Messy Json

Rust JSON Parser for dynamically structured documents

• Messy Json
  • Introduction
  • Example
  • Performance
    • Dummy object
    • Partial object
    • Simple object

Introduction

The rust ecosystem allows for very good compile-time implementation of JSON deserializer to rust structure, however, things get a bit more sparse when it come to run-time deserialization of dynamically structured objects. This crate approaches this problems in a simple manner, resembling serde_json's Value.

Example

	use messy_json::*;
	use serde::de::DeserializeSeed;

    let nested_string = MessyJson::from(MessyJsonInner::String(MessyJsonScalar::new(false)));
    let schema: MessyJson = MessyJson::from(MessyJsonInner::Obj(MessyJsonObject::from(MessyJsonObjectInner::new(
        vec![(arcstr::literal!("hello"), nested_string)]
            .into_iter()
            .collect(),
        false,
    ))));
    let value = r#"
	{
		"hello": "world"
	}
	"#;

	let mut deserializer = serde_json::Deserializer::from_str(value);
	let parsed: MessyJsonValueContainer = schema.builder(MessyJsonSettings::default()).deserialize(&mut deserializer).unwrap();
	
	println!("{:#?}", parsed)

Performance

This crate is more effecient than serde_json's Value when all the fields are required. The performance par with serde_json's Value when some fields are optional.

However this crate is far behind deserializing using the proc-macro from serde (which is not dynamically structured at all).

This gap could be filled using a custom arena-based allocator, like Bumpalo when the Allocator trait is merged into stable.

This crate implements benchmarks. The following graphs were run on a machine with the following specs:

• CPU : Intel i9-9900K @ 4.7Ghz
• RAM : 32 Gb RAM @ 2133 Mhz
• Kernel : 5.11.16-arch1-1
• Rust : rustc 1.51.0 (2fd73fabe 2021-03-23)

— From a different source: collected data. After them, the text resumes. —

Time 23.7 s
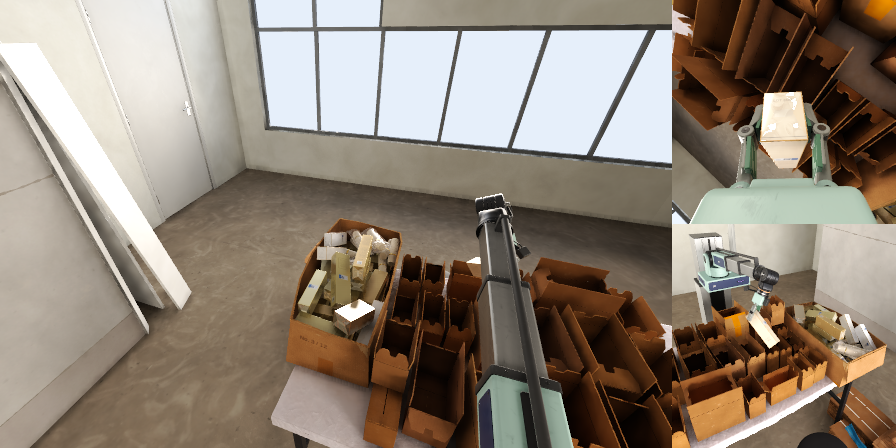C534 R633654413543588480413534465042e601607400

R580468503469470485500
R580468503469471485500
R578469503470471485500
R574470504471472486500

In the following benchmarks, the messy_json crate is compared with deserializer from the serde_json's Value and macro-generated deserializer using serde's derive.

Dummy object

The following benchmark consists of deserializing the JSON Document

{
	"hello":
	{
		"hola": "world"
	}
}

the accepted schema should looks like the following:

use std::borrow::Cow;

struct DummyObjNested<'a> {
    hola: Cow<'a, str>,
}

struct DummyObj<'a> {
    hello: DummyObjNested<'a>,
}

The results show that messy_json is slower than macro-generated deserializer but faster than using serde_json's Value.

Partial object

The following benchmark consists of deserializing the JSON Document

{
	"hello":
	{
		"hola": "world"
	}
}

the accepted schema should looks like the following:

use serde::{Serialize, Deserialize};
use std::borrow::Cow;

#[derive(Serialize, Deserialize)]
struct PartialObjNested<'a> {
    hola: Cow<'a, str>,
}

#[derive(Serialize, Deserialize)]
struct PartialObj<'a> {
    hello: PartialObjNested<'a>,
    coucou: Option<Cow<'a, str>>,
    coucou1: Option<Cow<'a, str>>,
    coucou2: Option<Cow<'a, str>>,
}

The results show that messy_json is slower than macro-generated deserializer and on par with serde_json's Value. When using optional values, this crate has to check it has met all of the mandatory values for each object, hence the performance regression. In the future, when the alloc_api of the Rust language is merged into stable, optimizations could be put in place reducing the time necessary to check for missing fields.

Simple object

The following benchmark consists of deserializing the JSON Document

{
	"hello": "world"
}

the accepted schema should looks like the following:

use std::borrow::Cow;
use serde::{Serialize, Deserialize};

#[derive(Serialize, Deserialize)]
struct SimpleObj<'a> {
    hello: Cow<'a, str>,
}

The results show that messy_json is slower than macro-generated deserializer but is still faster than serde_json's Value.